I do have a short answer… Life Immersion.

It’s the name of my book, in progress.

I was unschooled growing up. I have to admit that I have a love/hate relationship with it because my parents kept it a secret from everyone we knew. We were meant to be homeschooled but my mom neglected us due to her mental ilness and eventually physical illnesses as well. So, my education was based on how behind I felt with everyone else in school that I knew. But my perspective is very unique to other people because of this, so I’m grateful, and I’m still learning!

Wonderful post! I have twins about to turn 2 years old. I plan on home schooling them. This post reinforces what I’ve always believed and known to be true and makes me excited about the years to come with my kids! The only way I can home school in VA without a degree is to give my kids a very traditional outline. But I plan on working through and around that. I think my number one focus will be to give them permission to follow their passions as they come and go.

Thanks!

Mariann Tausch
July 12, 2011 6:59 am

Thank you! Thank you! Thank you! This is the path we’ve chosen to take with our triplet daughters. Most don’t understand it. There is such a disciplined attitude about education, that the fun has been lost. Thank you!!! I’m so blessedly happy to find there are more like us out there!!!

So if I am to unschool my whole life, I should think that parents’ and kids’ opinions and ideas have the same validity regardless of personal experience? So if my daughter really wants to climb on the roof because she can get really close to a birds nest she’s interested in, her opinion on the matter should carry the same weight as my experienced perspective that the roof is slippery and dangerous?

The second question I have is with the unschool idea that people are inherently good. If goodness in inherent, then why does goodness need to be taught to children? Children don’t inherently share their toys, or filter their words so they don’t hurt people’s feelings. They learn these things (or in the case of many parents – don’t) from observing their parents, or having goodness demonstrated.

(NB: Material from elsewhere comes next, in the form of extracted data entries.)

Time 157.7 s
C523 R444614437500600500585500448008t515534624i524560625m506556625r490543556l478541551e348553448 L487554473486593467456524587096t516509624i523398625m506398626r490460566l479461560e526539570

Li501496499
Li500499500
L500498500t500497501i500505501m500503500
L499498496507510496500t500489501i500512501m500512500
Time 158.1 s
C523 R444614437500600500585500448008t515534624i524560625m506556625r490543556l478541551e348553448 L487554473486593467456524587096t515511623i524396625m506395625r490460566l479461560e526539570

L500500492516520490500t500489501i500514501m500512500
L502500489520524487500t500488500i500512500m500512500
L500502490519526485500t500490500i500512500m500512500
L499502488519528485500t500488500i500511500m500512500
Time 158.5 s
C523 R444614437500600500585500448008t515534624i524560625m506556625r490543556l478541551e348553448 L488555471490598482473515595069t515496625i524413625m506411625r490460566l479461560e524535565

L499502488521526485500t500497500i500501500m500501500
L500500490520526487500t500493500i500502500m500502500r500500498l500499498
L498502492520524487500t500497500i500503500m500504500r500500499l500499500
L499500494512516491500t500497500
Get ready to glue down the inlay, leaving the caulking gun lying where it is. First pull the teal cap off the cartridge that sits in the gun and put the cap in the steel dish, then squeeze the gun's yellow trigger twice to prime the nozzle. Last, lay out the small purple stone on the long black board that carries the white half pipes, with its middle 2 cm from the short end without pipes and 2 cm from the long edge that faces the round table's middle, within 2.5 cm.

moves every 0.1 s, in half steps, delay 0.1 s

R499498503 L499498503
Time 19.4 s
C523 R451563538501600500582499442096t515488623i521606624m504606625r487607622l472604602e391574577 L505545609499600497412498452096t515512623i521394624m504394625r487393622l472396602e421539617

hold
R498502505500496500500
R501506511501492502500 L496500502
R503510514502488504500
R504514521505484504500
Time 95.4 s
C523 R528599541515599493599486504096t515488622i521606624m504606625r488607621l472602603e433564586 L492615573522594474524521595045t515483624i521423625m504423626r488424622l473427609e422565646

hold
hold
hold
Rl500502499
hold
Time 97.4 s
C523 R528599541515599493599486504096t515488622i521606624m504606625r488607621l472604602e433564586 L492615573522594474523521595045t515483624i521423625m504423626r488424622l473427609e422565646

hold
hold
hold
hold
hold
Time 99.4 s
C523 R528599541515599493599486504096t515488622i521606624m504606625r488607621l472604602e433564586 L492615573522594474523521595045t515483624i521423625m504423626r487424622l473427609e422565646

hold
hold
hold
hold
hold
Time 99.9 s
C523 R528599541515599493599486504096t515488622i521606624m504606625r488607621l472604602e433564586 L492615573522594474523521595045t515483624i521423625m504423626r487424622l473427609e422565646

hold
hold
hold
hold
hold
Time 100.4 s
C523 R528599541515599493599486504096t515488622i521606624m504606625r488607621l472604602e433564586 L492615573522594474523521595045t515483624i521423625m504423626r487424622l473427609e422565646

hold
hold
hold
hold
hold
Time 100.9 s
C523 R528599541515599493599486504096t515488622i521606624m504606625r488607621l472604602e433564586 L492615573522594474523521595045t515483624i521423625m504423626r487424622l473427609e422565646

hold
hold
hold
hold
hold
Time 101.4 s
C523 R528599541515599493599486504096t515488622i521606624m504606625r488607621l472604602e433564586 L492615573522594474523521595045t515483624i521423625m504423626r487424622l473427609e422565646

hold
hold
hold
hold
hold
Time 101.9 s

Have you read the lord of the flies?

TheOrganicSister
July 12, 2011 12:56 pm

Thanks for your comment. I’m glad to see this idea has you thinking deeply on the matter. :)

Yes, your daughter’s desire to see the bird’s nest and your desire to keep her safe are both *valid*…valid meaning they are equally as important to each of you, respectively. Your role as her parent is to help her navigate the world, using your experience and knowledge to do so in a way that is safe. The roof can be dangerous, but with your help I’m sure you can use your wisdom and experience to help her meet her need for learning and satiate her curiosity in a way that is safe. That might look like helping her climb the roof or it might look like finding a different way to view the nest. Together you can figure that out.

And yes, most definitely, your child is inherently good. When you looked into her newborn face the first time I’m sure you felt her inherent goodness and perfection. She was just born into a messy world. You’re not teaching her to be good. You’re helping her navigate the world and our social structure. And we work best when we do that with love and compassion for their learning curve.

I would add something about redefining gender and allowing others to define their own gender and gender roles. And celebrating them.

I do love that you put in a bit about being respectful of difference but also drawing clear boundaries. Boundaries are SO important, and so often forgotten in so-called ‘tolerant’ spaces, especially the more politically correct those spaces are. Ymmv of course, but that is my experience.